Rewriting imperative functions as dataclasses

Stepping through a simple rewrite, with justifications

Here's a trivial equivalent of some Python code I wrote:

def pastry_template(
    hours: int,
    fruit: str,
    flour: str = "self-raising",
    temp: int = 180,
    turn: bool = True,
    chop: bool = True,
):
    recipe = f"""
    First turn your oven to {temp}°C.
    Next, mix 100g of {flour} flour into the {'chopped ' if chop else ''}{fruit}.
    {'Turn once during cooking' if turn else ''}
    After {'an hour' if hours == 1 else f'{hours} hours'} take your pastry out to cool."""
    return recipe

This was useful to me as I had a lot of similar fruit pastry recipies to bake at work, and I got the right recipes, but it wasn't great code. Doing everything in one big f-string seemed wrong, and for example forced me to tolerate a blank line in recipes that didn't require turning.

The obvious solution I saw was a dataclass, which simplifies to:

from dataclasses import dataclass

@dataclass
class Pastry:
    hours: int
    fruit: str
    flour: str = "self-raising"
    temp: int = 180
    turn: bool = True
    chop: bool = True

    @property
    def recipe(self) -> str:
    return f"""
    First turn your oven to {temp}°C.
    Next, mix 100g of {flour} flour into the {'chopped ' if chop else ''}{fruit}.
    {'Turn once during cooking' if turn else ''}
    After {'an hour' if hours == 1 else f'{hours} hours'} take your pastry out to cool."""

def pastry_template(
    hours: int,
    fruit: str,
    flour: str = "self-raising",
    temp: int = 180,
    turn: bool = True,
    chop: bool = True,
):
    pastry = Pastry(hours=hours, fruit=fruit, flour=flour, temp=temp, turn=turn, chop=chop)
    return pastry.recipe

This is the strangler fig refactor pattern: the old interface is kept, all that changed is what happens inside. Once that's confirmed, the old interface can be stripped away if not needed. The kwarg passing is clearly redundant and begging to be deleted.

The correctness of a rewrite aside (which tests can verify, or use of a trustworthy automated refactoring tool), what I prefer about the new style is that it is clearer about the 'contract' and the computation.

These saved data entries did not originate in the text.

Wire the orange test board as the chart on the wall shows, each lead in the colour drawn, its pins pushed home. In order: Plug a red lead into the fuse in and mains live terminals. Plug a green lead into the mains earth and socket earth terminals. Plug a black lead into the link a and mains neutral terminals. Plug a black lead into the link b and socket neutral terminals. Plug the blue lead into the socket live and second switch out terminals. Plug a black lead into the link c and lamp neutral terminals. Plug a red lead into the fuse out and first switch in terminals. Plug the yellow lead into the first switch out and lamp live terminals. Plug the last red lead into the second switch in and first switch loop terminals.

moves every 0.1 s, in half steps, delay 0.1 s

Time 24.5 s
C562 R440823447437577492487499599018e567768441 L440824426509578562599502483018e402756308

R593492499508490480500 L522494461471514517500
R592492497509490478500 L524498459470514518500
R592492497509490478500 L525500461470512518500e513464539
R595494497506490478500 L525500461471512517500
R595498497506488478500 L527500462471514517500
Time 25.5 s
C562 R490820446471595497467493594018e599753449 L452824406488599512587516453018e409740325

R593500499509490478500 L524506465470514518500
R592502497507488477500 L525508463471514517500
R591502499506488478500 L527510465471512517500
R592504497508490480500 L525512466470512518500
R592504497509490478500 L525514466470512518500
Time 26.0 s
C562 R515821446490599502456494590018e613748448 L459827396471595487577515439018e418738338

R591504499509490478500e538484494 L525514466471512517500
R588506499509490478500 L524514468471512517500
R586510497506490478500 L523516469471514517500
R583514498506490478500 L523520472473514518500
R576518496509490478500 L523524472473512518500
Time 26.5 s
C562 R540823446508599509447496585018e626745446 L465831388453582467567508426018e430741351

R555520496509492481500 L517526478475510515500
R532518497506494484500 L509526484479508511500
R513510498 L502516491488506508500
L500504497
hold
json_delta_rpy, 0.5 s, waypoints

I went down a Wikipedia rabbit hole recently and at the bottom found the Eiffel programming language, an object-oriented language written with the goal of

conceived in 1985 with the goal of increasing the reliability of commercial software development

and whose key characteristics include:

  • An object-oriented program structure in which a class serves as the basic unit of decomposition.
  • Design by contract tightly integrated with other language constructs.
  • ...
  • Static typing

Design by contract in brief:

prescribes that software designers should define formal, precise and verifiable interface specifications for software components, which extend the ordinary definition of abstract data types with preconditions, postconditions and invariants. These specifications are referred to as "contracts", in accordance with a conceptual metaphor with the conditions and obligations of business contracts.

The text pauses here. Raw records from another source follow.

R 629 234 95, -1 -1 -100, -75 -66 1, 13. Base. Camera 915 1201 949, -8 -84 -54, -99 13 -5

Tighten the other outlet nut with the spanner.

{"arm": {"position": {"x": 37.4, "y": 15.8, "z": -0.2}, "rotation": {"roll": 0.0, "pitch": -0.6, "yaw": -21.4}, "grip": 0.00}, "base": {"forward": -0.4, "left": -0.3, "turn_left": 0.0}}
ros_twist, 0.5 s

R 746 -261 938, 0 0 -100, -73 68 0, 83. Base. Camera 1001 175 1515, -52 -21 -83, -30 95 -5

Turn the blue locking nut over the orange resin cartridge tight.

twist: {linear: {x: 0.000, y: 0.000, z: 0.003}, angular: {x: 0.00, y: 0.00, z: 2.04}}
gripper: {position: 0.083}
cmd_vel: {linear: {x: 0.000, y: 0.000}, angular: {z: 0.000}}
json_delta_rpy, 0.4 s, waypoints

I don't want to revive DbC, but I really appreciated this idea of preconditions and postconditions. The clear separation of these aspects does allow us to reason about code better.

My original function also did some comparisons between the bools involved, which is harder to illustrate for a pastry, but imagine the function had extra flags it compared like:

def pastry_template(
    allergens: bool = False,
    rare_ingredient: bool = False,
    prep_time_mins: int = 60,
):
    if not (rare_ingredient or allergens):
        no_risk = True
    if rare_ingredient or prep_time_mins > 60:
        high_effort = True

Dataclasses don't support this, so you'd put these checks in property methods too:

@dataclass
class Pastry:
    allergens: bool = False
    difficult: bool = False
    prep_time_mins: int = 60

    @property
    def no_risk(self) -> bool:
        return not (self.rare_ingredient or self.allergens)

    @property
    def high_effort(self) -> bool:
        return self.rare_ingredient or self.prep_time_mins > 60

...and these properties could be accessed in your recipe method on self rather than from the local namespace. This is the part I like: it makes the individual calculations that go into the 'one big procedure' separate, and nudges you to maintain a sense of state on the class, which in turn simplifies variable names (e.g. pastry_risk can be shortened to no_risk when it's on the Pastry class). That shedding of a noun becomes quite clarifying when you do it at the scale of an entire program.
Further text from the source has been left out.